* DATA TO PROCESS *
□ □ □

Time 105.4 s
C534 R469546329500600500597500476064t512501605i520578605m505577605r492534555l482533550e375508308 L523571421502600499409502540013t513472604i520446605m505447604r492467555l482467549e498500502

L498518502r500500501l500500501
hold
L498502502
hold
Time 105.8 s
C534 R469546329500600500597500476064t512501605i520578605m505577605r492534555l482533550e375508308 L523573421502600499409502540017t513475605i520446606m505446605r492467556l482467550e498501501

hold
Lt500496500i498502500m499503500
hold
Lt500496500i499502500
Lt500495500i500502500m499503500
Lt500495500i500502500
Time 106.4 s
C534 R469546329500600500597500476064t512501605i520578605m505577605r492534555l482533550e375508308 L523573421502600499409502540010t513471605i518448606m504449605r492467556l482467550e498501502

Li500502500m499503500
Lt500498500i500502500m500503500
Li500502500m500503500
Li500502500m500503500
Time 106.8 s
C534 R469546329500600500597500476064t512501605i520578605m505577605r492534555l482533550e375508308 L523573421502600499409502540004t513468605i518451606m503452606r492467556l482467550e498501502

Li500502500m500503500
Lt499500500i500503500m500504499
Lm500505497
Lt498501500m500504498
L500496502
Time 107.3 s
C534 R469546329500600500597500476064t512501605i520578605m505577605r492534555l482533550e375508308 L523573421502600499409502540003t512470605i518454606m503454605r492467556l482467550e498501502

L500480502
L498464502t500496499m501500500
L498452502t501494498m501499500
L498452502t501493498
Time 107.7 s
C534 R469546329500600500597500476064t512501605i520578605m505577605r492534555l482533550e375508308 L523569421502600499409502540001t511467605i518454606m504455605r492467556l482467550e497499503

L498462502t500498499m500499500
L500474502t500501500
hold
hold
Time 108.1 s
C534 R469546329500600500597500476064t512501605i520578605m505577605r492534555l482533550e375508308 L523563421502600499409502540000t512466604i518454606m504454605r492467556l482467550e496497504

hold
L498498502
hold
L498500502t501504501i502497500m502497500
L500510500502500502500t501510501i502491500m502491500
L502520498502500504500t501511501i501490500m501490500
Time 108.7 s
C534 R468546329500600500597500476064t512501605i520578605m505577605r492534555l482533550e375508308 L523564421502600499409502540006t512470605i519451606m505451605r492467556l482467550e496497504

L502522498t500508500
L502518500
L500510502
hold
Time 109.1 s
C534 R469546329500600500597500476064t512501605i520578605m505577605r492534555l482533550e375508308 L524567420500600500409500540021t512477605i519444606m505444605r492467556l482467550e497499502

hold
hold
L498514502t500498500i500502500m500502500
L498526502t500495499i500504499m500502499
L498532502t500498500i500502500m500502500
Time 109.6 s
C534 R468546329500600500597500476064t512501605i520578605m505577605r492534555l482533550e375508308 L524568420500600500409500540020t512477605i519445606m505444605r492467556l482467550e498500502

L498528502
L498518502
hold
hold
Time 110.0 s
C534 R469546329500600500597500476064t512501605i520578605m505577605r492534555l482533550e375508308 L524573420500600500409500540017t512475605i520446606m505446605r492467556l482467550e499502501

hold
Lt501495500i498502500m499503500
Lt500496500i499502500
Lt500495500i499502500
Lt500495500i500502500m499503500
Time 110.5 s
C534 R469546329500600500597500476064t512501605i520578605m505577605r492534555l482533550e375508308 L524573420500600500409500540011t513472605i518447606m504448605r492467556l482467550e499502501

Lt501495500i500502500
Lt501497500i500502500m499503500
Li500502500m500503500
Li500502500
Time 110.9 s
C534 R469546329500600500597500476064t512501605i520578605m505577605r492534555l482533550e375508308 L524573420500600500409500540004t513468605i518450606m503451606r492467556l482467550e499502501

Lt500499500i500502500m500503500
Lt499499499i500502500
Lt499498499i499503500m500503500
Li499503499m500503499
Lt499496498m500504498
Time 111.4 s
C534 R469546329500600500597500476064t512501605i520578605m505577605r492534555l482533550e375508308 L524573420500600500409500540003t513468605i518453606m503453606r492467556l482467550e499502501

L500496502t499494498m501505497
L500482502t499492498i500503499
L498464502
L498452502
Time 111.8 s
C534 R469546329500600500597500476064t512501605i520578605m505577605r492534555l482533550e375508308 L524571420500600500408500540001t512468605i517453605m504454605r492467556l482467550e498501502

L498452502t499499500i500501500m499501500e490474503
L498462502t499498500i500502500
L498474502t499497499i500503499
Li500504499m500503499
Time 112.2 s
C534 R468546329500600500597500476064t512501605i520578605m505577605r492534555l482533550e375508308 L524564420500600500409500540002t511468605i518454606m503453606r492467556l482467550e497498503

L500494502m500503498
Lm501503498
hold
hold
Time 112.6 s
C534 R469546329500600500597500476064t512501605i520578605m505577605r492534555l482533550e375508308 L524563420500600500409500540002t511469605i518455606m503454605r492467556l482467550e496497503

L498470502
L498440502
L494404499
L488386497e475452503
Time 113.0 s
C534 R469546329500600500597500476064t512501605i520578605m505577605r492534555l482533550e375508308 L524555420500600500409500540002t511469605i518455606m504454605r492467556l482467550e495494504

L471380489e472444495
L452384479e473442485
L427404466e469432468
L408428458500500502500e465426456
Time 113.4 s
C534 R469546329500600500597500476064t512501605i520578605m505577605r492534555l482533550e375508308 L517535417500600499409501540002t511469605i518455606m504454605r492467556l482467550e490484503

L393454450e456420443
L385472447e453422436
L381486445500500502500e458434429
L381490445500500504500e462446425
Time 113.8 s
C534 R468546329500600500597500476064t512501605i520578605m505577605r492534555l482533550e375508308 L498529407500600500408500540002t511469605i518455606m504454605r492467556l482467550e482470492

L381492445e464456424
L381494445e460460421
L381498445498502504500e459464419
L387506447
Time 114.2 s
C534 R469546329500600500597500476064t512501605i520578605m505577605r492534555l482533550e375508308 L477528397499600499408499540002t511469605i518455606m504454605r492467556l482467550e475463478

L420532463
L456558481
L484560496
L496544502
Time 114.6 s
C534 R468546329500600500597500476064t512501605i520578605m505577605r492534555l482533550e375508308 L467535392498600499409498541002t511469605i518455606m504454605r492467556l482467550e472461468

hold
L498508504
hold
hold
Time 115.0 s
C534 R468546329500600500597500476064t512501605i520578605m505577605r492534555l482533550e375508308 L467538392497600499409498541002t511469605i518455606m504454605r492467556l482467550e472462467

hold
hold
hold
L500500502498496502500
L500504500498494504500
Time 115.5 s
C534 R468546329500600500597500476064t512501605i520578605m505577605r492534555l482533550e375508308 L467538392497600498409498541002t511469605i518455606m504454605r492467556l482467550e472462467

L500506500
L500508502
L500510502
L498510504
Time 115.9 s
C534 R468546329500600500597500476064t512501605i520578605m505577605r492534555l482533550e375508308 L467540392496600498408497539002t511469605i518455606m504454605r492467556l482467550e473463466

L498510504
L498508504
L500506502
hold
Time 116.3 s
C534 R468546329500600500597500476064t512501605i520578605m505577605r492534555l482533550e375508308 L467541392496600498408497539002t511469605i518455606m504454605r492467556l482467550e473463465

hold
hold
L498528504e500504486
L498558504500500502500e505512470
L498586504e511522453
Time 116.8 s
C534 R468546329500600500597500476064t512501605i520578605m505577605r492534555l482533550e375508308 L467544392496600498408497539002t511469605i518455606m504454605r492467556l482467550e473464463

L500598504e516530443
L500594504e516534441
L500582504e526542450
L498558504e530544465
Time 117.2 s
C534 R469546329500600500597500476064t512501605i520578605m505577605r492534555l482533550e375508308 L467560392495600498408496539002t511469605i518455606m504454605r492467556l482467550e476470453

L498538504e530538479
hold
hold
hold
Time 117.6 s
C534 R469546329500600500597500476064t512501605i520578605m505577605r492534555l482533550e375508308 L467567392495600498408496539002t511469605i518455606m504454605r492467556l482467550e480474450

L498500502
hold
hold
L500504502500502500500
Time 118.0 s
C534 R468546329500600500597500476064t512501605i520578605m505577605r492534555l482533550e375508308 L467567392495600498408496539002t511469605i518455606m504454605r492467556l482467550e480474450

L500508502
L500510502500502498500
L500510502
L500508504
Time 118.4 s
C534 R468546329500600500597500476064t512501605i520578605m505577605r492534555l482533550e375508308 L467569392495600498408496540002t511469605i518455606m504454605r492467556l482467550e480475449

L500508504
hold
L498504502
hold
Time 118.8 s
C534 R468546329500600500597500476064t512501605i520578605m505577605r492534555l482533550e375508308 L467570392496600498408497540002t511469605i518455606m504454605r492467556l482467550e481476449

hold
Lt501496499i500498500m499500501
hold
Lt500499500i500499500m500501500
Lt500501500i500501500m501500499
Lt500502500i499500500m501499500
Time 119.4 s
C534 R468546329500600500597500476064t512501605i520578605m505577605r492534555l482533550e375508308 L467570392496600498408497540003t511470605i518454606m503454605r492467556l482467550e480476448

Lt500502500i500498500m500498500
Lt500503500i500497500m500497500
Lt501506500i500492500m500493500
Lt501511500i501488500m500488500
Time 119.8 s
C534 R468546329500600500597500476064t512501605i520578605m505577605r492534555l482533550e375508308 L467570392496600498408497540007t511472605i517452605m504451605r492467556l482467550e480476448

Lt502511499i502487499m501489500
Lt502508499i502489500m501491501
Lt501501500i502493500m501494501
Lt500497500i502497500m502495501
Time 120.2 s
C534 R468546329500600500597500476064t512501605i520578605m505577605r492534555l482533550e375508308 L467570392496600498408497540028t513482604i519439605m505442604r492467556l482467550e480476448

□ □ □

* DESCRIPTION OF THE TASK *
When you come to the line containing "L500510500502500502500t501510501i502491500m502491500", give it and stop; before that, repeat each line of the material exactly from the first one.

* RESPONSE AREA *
Time 105.4 s
C534 R469546329500600500597500476064t512501605i520578605m505577605r492534555l482533550e375508308 L523571421502600499409502540013t513472604i520446605m505447604r492467555l482467549e498500502

L498518502r500500501l500500501
hold
L498502502
hold
Time 105.8 s
C534 R469546329500600500597500476064t512501605i520578605m505577605r492534555l482533550e375508308 L523573421502600499409502540017t513475605i520446606m505446605r492467556l482467550e498501501

hold
Lt500496500i498502500m499503500
hold
Lt500496500i499502500
Lt500495500i500502500m499503500
Lt500495500i500502500
Time 106.4 s
C534 R469546329500600500597500476064t512501605i520578605m505577605r492534555l482533550e375508308 L523573421502600499409502540010t513471605i518448606m504449605r492467556l482467550e498501502

Li500502500m499503500
Lt500498500i500502500m500503500
Li500502500m500503500
Li500502500m500503500
Time 106.8 s
C534 R469546329500600500597500476064t512501605i520578605m505577605r492534555l482533550e375508308 L523573421502600499409502540004t513468605i518451606m503452606r492467556l482467550e498501502

Li500502500m500503500
Lt499500500i500503500m500504499
Lm500505497
Lt498501500m500504498
L500496502
Time 107.3 s
C534 R469546329500600500597500476064t512501605i520578605m505577605r492534555l482533550e375508308 L523573421502600499409502540003t512470605i518454606m503454605r492467556l482467550e498501502

L500480502
L498464502t500496499m501500500
L498452502t501494498m501499500
L498452502t501493498
Time 107.7 s
C534 R469546329500600500597500476064t512501605i520578605m505577605r492534555l482533550e375508308 L523569421502600499409502540001t511467605i518454606m504455605r492467556l482467550e497499503

L498462502t500498499m500499500
L500474502t500501500
hold
hold
Time 108.1 s
C534 R469546329500600500597500476064t512501605i520578605m505577605r492534555l482533550e375508308 L523563421502600499409502540000t512466604i518454606m504454605r492467556l482467550e496497504

hold
L498498502
hold
L498500502t501504501i502497500m502497500
L500510500502500502500t501510501i502491500m502491500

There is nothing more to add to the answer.